La jeunesse suisse a connu cette émergence d’un marché spécifique dans lequel la
musique joue un rôle majeur avec l’apparition de groupes locaux dès les années 60, comme
les Aiglons ou Krokodil. Mais qu’en est-il précisément de cet héritage en 1980, au moment où
les différentes manifestations sont sur le point de débuter en Suisse. Avant d’analyser cette
« culture jeune » en Suisse dans une perspective socio-historique, un dernier concept est
nécessaire, celui de scène défini par le sociologue Will Straw comme l’espace se
regroupent plusieurs acteurs en fonction de différents aspects comme la localisation, le type
de production culturelle ou encore les activités sociales qui y sont pratiquées14. Ici la scène
représente l’unité spatiale se cristallise une culture, identifiable à travers divers éléments
comme l’existence d’un lieu de rassemblement ou de groupes phare. A noter que pour la
Suisse du début des années 1980, cette scène ne se focalise pas sur un seul genre musical.
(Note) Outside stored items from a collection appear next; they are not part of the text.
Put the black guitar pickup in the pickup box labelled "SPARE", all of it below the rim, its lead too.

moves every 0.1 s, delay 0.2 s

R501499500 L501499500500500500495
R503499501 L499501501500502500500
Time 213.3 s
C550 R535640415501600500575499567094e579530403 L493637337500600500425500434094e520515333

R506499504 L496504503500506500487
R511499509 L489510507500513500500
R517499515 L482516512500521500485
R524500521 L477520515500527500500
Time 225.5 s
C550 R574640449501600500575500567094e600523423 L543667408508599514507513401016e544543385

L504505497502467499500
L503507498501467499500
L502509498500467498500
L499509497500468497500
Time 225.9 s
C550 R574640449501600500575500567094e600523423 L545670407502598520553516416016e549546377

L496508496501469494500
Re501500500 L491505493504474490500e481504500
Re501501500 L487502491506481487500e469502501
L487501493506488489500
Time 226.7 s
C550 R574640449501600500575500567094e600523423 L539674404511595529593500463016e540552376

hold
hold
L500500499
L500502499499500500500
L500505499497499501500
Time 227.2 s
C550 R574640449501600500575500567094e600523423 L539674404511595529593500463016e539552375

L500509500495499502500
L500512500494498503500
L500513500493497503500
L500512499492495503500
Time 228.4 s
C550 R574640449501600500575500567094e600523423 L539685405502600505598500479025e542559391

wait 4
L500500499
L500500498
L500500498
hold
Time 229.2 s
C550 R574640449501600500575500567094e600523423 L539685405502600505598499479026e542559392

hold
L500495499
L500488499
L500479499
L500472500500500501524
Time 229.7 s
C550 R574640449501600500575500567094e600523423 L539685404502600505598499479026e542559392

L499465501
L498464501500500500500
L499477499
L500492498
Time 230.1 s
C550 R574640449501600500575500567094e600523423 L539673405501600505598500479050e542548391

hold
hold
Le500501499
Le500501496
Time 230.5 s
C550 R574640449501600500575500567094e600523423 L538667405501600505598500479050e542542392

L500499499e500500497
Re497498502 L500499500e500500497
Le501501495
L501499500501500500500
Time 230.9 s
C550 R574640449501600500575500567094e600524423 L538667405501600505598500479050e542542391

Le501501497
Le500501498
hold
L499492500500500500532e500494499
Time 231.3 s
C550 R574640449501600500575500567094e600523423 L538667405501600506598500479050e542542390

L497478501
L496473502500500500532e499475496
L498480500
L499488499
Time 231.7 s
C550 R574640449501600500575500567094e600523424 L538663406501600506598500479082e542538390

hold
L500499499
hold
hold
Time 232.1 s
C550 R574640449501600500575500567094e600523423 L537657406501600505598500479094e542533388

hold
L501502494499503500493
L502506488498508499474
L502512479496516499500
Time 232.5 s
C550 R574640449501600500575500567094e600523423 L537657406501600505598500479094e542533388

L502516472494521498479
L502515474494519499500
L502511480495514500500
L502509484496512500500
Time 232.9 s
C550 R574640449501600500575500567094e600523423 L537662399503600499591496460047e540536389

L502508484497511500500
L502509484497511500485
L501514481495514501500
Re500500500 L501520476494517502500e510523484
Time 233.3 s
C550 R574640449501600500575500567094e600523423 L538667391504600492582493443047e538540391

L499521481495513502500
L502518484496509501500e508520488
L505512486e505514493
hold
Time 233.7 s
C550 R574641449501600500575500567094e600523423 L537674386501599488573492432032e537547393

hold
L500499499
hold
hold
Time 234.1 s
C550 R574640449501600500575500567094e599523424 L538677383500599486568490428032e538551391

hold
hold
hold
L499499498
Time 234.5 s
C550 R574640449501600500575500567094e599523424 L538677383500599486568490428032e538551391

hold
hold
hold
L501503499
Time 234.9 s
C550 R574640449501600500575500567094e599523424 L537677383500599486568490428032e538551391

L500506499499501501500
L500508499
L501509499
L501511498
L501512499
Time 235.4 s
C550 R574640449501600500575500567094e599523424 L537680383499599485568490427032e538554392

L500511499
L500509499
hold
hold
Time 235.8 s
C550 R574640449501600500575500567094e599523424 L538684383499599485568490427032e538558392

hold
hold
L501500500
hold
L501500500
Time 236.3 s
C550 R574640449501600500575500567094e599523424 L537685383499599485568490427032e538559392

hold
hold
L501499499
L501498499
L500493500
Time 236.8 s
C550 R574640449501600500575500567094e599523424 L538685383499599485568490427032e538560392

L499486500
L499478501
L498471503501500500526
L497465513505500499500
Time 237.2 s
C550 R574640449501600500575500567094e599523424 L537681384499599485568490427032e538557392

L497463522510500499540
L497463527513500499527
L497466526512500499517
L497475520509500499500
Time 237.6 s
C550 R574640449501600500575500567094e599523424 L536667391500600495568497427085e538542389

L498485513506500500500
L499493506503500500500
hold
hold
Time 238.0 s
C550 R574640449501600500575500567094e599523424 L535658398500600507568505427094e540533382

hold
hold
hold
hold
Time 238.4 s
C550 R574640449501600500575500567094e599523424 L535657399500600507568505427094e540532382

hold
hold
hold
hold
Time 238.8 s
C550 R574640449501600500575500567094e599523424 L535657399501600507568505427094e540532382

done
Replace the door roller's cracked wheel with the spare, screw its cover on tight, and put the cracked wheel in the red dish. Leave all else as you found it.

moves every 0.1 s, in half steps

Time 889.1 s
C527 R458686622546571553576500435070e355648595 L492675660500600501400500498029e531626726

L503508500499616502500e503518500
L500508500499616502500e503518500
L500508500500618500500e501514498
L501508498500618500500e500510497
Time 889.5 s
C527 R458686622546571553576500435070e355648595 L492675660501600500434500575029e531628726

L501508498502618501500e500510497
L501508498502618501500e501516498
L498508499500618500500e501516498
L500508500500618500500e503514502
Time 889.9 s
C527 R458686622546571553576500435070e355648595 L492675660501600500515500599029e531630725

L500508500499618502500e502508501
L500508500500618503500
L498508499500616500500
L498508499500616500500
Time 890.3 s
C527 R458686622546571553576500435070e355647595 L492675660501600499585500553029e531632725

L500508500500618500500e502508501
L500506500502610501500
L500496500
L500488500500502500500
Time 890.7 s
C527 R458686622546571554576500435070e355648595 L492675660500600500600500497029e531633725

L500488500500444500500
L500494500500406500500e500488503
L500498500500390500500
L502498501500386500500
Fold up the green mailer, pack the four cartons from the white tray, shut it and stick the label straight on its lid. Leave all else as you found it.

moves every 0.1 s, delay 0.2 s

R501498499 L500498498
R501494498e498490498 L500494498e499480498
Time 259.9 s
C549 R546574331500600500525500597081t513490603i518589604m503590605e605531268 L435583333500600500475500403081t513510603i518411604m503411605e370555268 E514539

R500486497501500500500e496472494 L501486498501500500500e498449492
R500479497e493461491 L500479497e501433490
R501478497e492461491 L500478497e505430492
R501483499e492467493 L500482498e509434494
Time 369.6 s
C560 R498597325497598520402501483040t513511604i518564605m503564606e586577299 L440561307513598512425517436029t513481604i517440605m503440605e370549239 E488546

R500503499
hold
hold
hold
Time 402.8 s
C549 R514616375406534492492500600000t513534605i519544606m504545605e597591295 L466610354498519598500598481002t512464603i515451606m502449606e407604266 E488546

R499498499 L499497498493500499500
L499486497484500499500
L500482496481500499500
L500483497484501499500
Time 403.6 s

Du
fait de son aspect relativement réduit et, comme nous le préciserons par la suite, du peu
d’occasion de se produire pour ce type de cultures, les artistes et publics de rock, de punk, de
reggae se concentrent dans une même scène commune.
Un autre aspect de la scène suisse est que, contrairement aux autres pays européens et
notamment à la Grande-Bretagne, elle ne connait pas de changement drastique sur le plan
économique suite à la crise des années 1970. En effet, en 1982, son PIB ne connaitra qu’une
baisse de 1,1%. Même à la fin de période de crise, en 1984, son taux de chômage ne dépassera
jamais les 1,2%15, alors qu’il est de 7,2% en France à la même époque16. Par contre, la
situation suisse se rapproche de la tendance européenne quant à la baisse tendancielle des
contestations sociales17. Après avoir atteint son apogée en Suisse en 1975, les mobilisations
baissent drastiquement à la fin des années 70 pour retomber à un niveau similaire à celui
d’avant 1967 en 197818.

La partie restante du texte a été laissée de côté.